Les échanges commencent également à prendre forme. Plus de 9.000 certificats d’origine ont déjà été émis sur le continent dans le cadre des opérations réalisées sous le régime de la ZLECAf.

Lors de son intervention, durant la conférence de presse tenu aujourd’hui, Wamkele Mene a rappelé que l’accord était entré dans une phase concrète. “La Zone de libre-échange continentale africaine n’est plus une négociation. C’est une réalité opérationnelle et la Tunisie figure parmi les pays qui en font la preuve”, a-t-il déclaré.

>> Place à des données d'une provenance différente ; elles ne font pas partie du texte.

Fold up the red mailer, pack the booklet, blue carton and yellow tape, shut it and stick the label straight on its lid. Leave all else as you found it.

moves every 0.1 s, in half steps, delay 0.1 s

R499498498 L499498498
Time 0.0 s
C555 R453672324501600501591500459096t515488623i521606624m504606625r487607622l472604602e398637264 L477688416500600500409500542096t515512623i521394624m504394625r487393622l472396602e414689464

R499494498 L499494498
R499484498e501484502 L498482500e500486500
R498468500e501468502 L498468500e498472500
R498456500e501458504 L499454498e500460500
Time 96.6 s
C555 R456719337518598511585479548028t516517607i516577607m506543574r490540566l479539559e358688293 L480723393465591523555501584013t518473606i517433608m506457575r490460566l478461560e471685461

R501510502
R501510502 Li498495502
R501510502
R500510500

Wamkele M. a également insisté sur l’objectif final de cette intégration continentale. “Un accord ne se mesure pas à l’élégance de son texte, mais à la capacité de ses bénéfices à atteindre chacun”, a-t-il souligné.

L’horizon 2050…

Alors que plusieurs projections placent l’Afrique parmi les principales puissances économiques mondiales à l’horizon 2050, la Tunisie se trouve aujourd’hui face à un défi décisif. Son avance réglementaire est reconnue. Il lui reste désormais à la convertir en succès commerciaux durables et en nouvelles opportunités pour ses entreprises sur le continent africain.

Selon des informations obtenues par Managers, la Tunisie pourrait accueillir la prochaine édition de Biashara Afrika, l’une des principales plateformes continentales dédiées à la promotion du commerce et des investissements dans le cadre de la ZLECAf. Le projet est actuellement à l’étude et s’inscrit dans la volonté de renforcer le positionnement du pays comme porte d’entrée vers les marchés africains.

Managers a également appris qu’une plateforme digitale est en cours de développement afin de faciliter l’application et l’appropriation de l’accord par les différents acteurs concernés. Cet outil vise notamment à accompagner les entreprises privées dans la compréhension des mécanismes de la ZLECAf, l’accès aux informations réglementaires, programmes, formations et l’identification des opportunités offertes par le marché continental.

Cette initiative s’inscrit dans les objectifs de l’Agenda 2063 de l’Union africaine, qui place l’intégration économique, le développement du commerce intra-africain et la création d’un marché commun parmi les priorités du continent.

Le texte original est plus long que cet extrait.